The United States Dollar is trading in fairly calm waters this morning with a slight positive tinge following the release of US PPI this morning.
Overview
If the Buck manages to close out today in positive territory, it will mark the longest winning streak for USD since March of 2020 when risk assets bottomed out and the Dollar won big in the early days of the COVID pandemic. The Bloomberg Dollar Spot Index is up 0.5% on the week, and is heading for its second straight week of gains. After US CPI yesterday came in slightly above expectations, markets are once again cutting their expectations of easing from the Fed back substantially.
This morning’s PPI release was, all things considered, fairly benign. Prices paid to US producers in the month of September were flat compared with August. Prices excluding food and energy grew 0.2%, on market expectations. The measure excluding trade, as well, was slightly under expectations at 0.1% monthly. The annualized core reading, however, unexpectedly ticked higher than last month’s release, which was also revised upward. All told, the release was a rather mixed bag and market reaction to it is quite muted. Attention is now shifting to the next iteration of central bank meetings, beginning with the European Central Bank next week.

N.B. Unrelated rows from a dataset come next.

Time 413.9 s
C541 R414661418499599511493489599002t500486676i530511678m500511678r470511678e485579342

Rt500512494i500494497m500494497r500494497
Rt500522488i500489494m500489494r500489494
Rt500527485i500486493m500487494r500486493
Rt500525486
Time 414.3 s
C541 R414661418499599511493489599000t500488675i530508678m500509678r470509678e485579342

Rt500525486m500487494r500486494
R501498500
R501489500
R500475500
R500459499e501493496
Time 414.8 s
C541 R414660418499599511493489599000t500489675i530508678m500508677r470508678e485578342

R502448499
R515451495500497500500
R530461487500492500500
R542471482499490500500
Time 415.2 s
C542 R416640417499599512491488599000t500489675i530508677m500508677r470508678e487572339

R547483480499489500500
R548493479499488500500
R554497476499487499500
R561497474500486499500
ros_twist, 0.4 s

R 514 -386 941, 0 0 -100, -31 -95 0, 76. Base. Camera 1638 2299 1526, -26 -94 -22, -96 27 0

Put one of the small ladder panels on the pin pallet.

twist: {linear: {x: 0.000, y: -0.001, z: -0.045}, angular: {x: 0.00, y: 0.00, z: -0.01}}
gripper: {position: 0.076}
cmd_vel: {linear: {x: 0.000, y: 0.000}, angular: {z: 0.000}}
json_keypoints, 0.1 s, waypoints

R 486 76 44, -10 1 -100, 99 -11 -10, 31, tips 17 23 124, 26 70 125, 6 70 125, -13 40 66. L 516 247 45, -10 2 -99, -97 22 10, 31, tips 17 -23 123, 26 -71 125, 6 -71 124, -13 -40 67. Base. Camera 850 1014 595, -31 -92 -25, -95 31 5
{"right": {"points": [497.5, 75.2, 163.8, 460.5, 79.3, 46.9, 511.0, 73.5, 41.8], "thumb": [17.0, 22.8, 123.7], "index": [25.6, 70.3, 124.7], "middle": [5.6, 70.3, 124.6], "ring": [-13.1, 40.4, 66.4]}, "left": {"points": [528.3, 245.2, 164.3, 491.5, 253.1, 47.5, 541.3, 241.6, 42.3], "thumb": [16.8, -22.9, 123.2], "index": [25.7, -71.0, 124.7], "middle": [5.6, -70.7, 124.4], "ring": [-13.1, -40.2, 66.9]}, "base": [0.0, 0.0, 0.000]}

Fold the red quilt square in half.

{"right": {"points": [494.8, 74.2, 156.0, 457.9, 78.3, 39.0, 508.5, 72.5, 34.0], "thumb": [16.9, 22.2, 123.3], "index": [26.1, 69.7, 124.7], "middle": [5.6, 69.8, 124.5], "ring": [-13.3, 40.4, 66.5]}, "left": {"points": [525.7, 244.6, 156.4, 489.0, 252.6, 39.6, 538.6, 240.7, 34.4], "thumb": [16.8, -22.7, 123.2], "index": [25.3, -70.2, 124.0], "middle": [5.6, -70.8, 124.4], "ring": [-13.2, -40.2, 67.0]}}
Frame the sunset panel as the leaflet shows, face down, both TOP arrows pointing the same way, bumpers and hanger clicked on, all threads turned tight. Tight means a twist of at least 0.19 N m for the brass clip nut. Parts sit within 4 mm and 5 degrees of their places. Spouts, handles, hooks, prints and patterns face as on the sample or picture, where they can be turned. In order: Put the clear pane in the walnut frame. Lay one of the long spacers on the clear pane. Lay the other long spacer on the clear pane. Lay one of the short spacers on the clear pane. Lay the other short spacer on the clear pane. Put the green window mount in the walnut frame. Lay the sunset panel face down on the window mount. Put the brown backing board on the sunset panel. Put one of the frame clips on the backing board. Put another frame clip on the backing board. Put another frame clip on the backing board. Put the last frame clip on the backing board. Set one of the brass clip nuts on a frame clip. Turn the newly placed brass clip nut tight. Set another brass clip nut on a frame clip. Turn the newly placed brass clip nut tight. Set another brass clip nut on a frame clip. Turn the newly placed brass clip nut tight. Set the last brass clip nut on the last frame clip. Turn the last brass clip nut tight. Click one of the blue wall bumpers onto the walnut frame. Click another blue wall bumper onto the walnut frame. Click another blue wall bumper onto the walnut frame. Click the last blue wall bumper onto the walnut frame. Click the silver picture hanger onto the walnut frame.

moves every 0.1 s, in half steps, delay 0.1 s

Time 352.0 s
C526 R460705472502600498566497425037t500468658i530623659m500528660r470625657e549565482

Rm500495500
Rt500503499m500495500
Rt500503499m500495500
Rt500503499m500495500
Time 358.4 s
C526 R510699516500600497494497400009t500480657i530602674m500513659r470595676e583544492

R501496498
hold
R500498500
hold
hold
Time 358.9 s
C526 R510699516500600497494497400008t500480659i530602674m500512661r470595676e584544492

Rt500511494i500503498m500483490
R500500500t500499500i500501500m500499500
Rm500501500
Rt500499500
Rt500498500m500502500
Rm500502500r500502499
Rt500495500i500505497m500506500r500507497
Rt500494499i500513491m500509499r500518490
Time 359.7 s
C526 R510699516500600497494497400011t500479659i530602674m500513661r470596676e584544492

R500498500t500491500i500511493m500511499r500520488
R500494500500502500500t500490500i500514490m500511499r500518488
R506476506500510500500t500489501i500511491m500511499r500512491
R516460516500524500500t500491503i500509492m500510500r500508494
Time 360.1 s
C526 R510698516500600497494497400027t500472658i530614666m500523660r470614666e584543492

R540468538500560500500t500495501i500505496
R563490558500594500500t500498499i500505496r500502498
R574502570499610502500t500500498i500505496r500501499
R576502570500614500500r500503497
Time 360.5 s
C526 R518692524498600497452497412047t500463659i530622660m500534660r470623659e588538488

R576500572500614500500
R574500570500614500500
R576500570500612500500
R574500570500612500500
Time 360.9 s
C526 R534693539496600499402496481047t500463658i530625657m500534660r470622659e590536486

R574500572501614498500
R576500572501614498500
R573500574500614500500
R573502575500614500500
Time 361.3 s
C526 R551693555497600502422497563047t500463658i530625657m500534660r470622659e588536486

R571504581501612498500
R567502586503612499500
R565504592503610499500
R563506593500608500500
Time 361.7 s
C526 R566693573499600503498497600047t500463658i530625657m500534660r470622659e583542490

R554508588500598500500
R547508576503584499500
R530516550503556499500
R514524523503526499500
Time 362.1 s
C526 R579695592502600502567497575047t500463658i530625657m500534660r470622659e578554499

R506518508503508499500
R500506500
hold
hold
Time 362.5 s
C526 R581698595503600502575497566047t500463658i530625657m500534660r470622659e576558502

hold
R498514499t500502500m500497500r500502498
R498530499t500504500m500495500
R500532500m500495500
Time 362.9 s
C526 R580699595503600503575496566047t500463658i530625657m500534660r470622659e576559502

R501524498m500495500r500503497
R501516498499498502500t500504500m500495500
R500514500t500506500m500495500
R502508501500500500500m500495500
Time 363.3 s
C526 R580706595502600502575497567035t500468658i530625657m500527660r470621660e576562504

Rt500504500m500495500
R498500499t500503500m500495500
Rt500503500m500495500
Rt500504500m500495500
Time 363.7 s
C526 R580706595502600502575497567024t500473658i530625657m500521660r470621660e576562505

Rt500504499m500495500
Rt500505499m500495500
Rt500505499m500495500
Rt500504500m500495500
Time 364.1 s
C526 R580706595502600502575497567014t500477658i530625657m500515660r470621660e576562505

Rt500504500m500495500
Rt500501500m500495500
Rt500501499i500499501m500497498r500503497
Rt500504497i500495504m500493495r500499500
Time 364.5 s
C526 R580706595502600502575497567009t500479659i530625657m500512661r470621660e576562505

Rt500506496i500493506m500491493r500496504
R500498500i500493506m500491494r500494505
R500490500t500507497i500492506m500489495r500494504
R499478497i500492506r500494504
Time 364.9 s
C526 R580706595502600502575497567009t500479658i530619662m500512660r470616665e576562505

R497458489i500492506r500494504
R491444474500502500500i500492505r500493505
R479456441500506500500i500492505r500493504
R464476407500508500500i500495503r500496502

Risk assets are attempting to rebound a bit this morning, and US equities are opening very close to flat after several sessions in a row of high-volatility trading. Oil prices are down slightly, but gold has continued to gain ground as investors search for further hedges against sustained geopolitical risk.
What to Watch This Week…
- University of Michigan Consumer Sentiment, Friday 10AM
- Monex USA will be closed Monday, October 14 in observance of the Indigenous People’s Day banking holiday
- Monex USA Online is always open
JPY ⇓
Japanese Yen’s recent woes continued this morning, as the continually volatile currency slid a further third of a percent against USD. JPY is, today, capping off a slide of nearly seven percent against the Buck over the last month following several about-faces from both US central bank officials and Japan’s own currency and monetary policy officials. After the Bank of Japan’s surprise interest rate hike in August sparked a bout of wild market panic, the BoJ along with Japanese politicians have espoused that they will be showing quite a bit of restraint on normalizing monetary policy moving forward.
MXN ⇓
Though trading fairly flat on the morning today, the Canadian Dollar is the week’s worst performer against the Dollar inside the G10. Canadian employment data for September was released this morning, and unexpectedly beat expectations, posting a positive net change in employment and an unemployment rate that came back down to 6.5% on expectations of 6.7%. These figures are helping stem the bleeding for CAD, but the Loonie has still been on a steady decline this week and is trading nearly 2% weaker against the Buck than it was at Monday morning’s open.